Оставаться неподвижным было невозможно. Крестовников с усилием поднял руку. Осторожно опустил с лица кашне. От дыхания снег около головы подтаял, образовалась пустота. Велика ли она? Разглядеть невозможно. В сплошной тьме не было даже проблесков света. Основательно их засыпало. Лавина обрушила снег не только со склона, но и с гребня. Накатившийся верхний вал и завалил скалу, под которой он со своими спутниками укрылся. Основная масса лавины сошла, наверное, западнее, чем он рассчитал. Если она перебралась через вмятину, тогда и поселку пришлось плохо, и засыпанным под скалой нечего рассчитывать на помощь.
Больше всего угнетала Крестовникова в эти минуты не мысль об опасности, о возможной гибели, даже не боль в поврежденной ноге, а тишина, полная, абсолютная тишина, какую нельзя представить себе в обычных условиях.
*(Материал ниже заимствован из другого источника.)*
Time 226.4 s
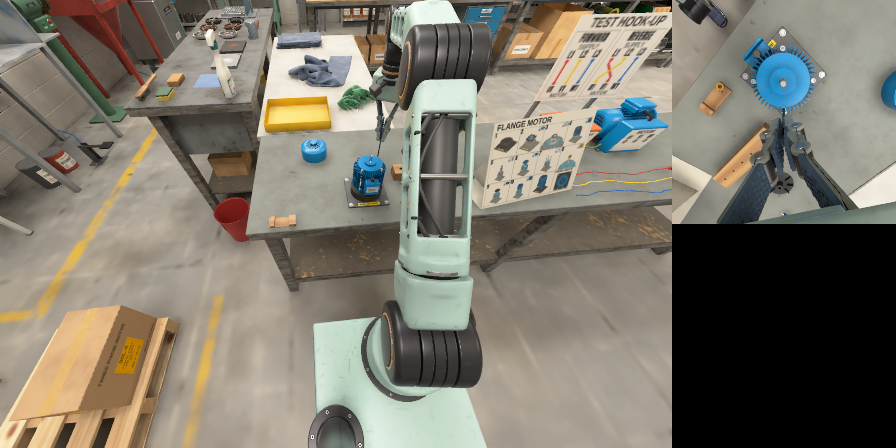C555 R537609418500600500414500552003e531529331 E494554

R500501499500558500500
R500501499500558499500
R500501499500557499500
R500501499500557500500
Не случайно о засыпанных лавиной принято говорить, что они попали в белую могилу. Но почему в белую, а не в непроглядную плотную тьму? Говорят, глаза привыкают к темноте. Чепуха! Темнота утомляет в шахте, изматывает ночью в лесу, в поле. Здесь, в мертвенном безмолвии, она ощущалась как физическая тяжесть, сковывала тело, волю, доводила до состояния, близкого к полному оцепенению...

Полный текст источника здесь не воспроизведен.